To be clear, expanding outside a traditional area of expertise is far from a foolhardy initiative — in fact, public companies that fail to innovate can easily find themselves struggling if they continue clinging to what has worked in the past. HTC’s push into VR is a positive step for a firm that has been in free fall since 2011, having seen its share of the market plummet from 10 percent to just 1 percent.

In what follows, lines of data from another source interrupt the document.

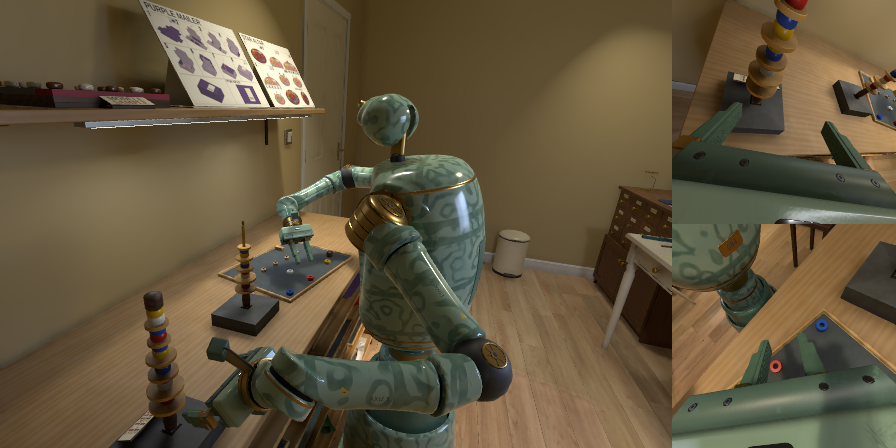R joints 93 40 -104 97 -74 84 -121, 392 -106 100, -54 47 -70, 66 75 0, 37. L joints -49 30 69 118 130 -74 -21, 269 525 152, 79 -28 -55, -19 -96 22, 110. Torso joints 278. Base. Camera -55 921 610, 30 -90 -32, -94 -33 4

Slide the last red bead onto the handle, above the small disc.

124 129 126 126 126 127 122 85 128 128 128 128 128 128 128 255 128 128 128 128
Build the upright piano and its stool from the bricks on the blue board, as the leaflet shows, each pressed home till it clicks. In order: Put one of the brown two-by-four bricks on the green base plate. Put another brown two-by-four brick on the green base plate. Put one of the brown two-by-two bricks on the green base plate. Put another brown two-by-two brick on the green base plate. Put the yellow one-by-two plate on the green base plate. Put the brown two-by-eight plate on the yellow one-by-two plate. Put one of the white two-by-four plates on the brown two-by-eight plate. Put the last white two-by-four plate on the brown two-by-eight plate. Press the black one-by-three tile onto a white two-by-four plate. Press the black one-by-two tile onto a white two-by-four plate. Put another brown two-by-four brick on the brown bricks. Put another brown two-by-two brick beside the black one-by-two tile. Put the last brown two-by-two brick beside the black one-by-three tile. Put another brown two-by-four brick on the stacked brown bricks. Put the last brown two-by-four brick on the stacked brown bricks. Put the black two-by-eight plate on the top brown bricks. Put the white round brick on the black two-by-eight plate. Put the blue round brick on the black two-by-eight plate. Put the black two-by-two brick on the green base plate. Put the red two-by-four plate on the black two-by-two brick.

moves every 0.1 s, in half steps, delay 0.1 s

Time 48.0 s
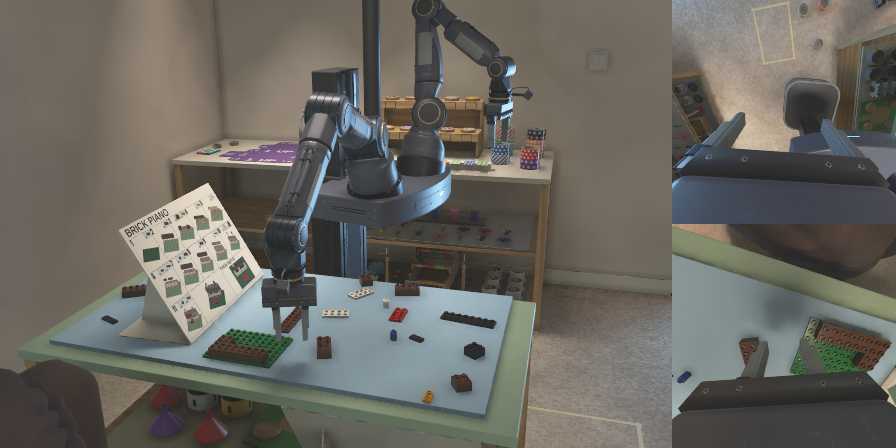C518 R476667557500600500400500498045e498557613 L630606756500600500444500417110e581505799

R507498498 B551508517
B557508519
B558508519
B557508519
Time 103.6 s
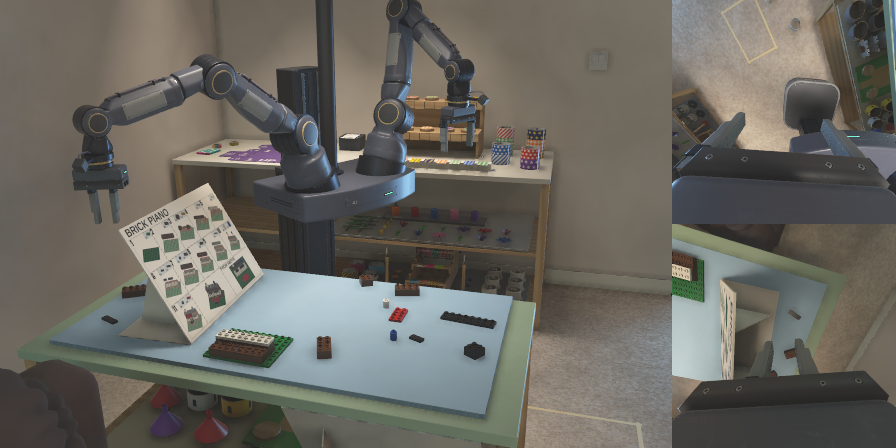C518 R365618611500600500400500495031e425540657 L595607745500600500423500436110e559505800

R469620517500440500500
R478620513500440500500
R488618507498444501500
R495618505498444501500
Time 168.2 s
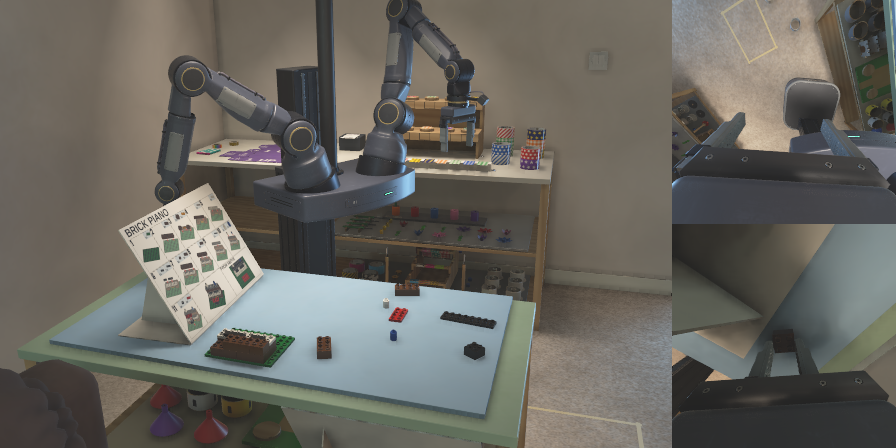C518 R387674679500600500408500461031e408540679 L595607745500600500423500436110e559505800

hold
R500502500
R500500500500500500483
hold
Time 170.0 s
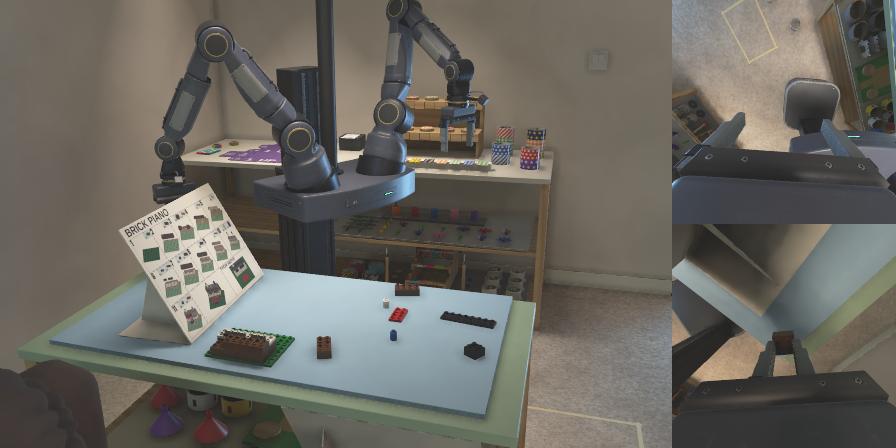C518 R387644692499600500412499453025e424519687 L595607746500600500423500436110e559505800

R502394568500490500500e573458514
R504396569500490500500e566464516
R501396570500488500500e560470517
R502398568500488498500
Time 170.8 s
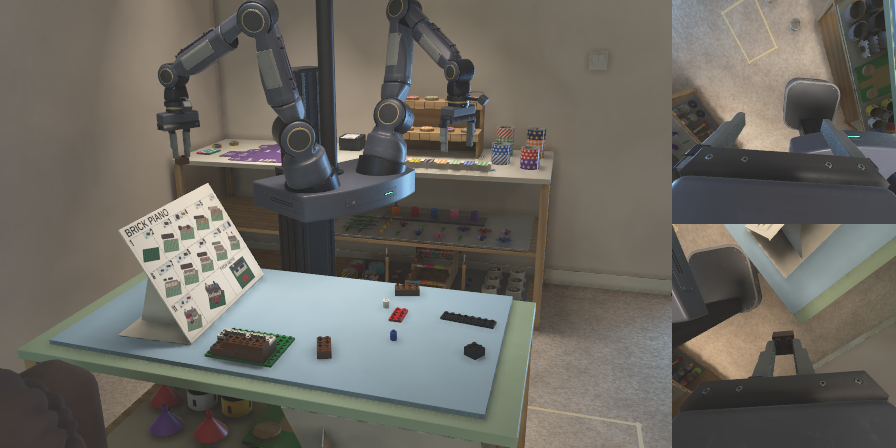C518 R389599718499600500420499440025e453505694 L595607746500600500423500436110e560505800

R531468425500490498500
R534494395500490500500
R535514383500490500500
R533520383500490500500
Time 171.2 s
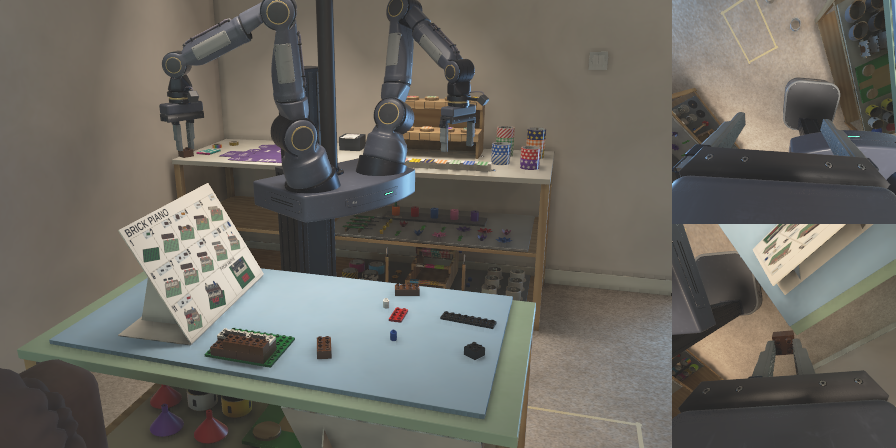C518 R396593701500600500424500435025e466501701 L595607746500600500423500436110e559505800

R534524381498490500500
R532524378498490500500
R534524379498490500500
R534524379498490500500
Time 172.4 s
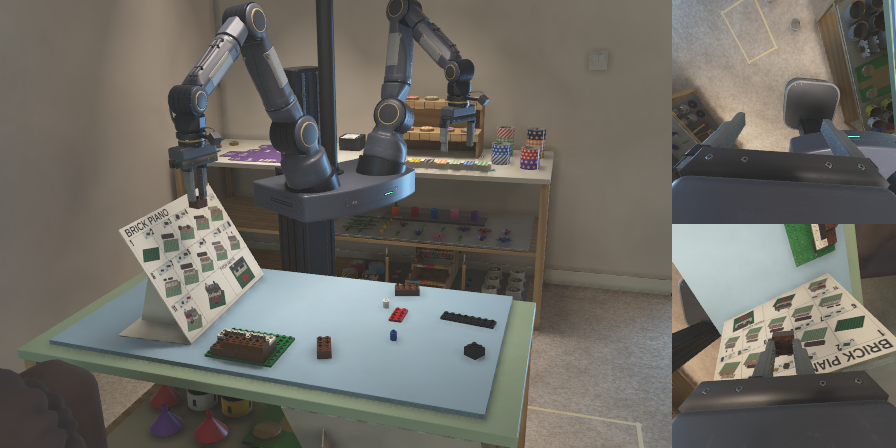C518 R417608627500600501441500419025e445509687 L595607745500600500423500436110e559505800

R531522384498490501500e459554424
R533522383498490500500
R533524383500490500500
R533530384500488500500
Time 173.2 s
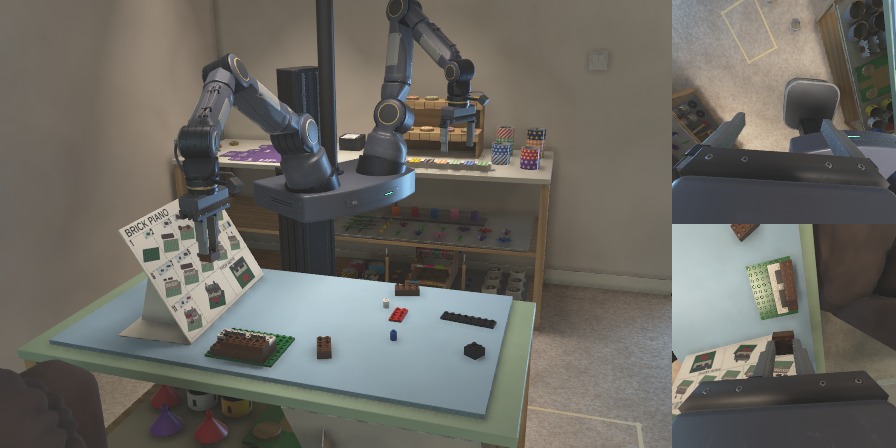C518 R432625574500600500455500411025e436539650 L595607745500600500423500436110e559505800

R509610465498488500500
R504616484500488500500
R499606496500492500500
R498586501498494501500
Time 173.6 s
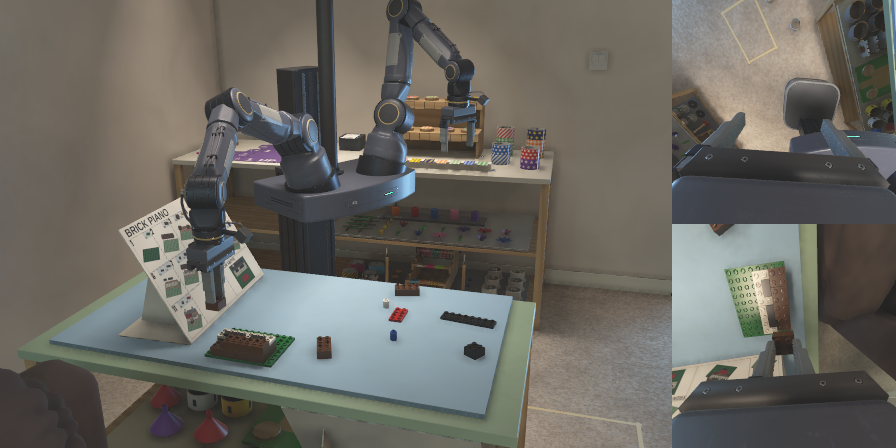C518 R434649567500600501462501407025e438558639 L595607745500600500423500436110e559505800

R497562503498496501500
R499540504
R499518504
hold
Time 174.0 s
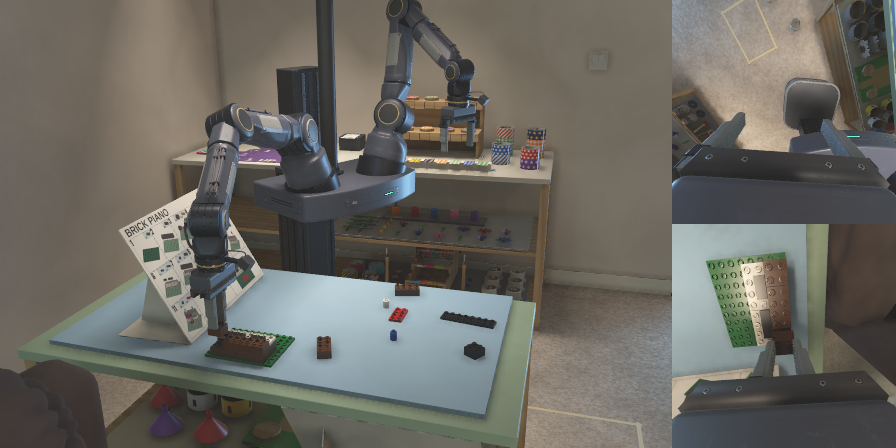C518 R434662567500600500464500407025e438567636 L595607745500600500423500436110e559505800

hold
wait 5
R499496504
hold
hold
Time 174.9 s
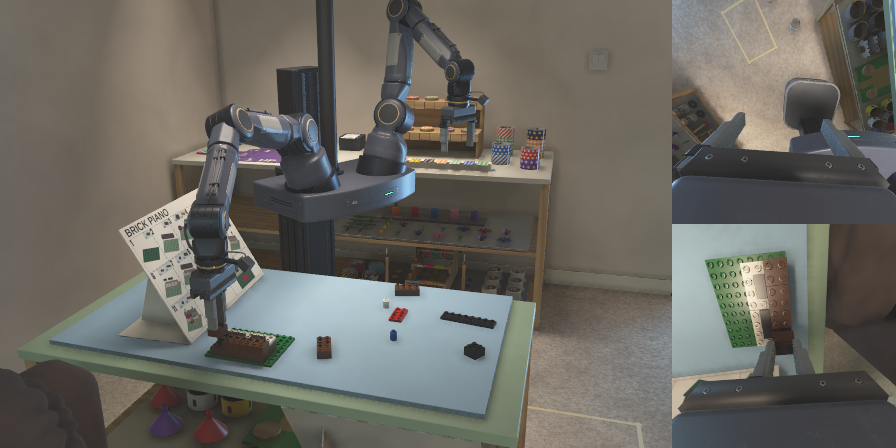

So the issue here is not HTC’s expansion into new verticals, but rather, its messaging during this transitional period. I suspect that the vast majority of its customers don’t care much about its VR ambitions yet. So how productive is it to suggest that the best designers have been tasked with working on other products? Admitting that phones are no longer the focus doesn’t inspire much excitement, or confidence, in purchasing them.

VR isn’t mainstream yet

By all accounts, Vive delivers a fantastic VR experience — even better than the Oculus Rift, according to some reports, due to an enhanced capability to explore virtual environments. But the market for VR is still in its infancy, and while it’s expected to grow significantly over the next several years, one analysis puts it at just $2.8 billion by 2020. Comparatively, smartphones are already nearly a $400 billion global market.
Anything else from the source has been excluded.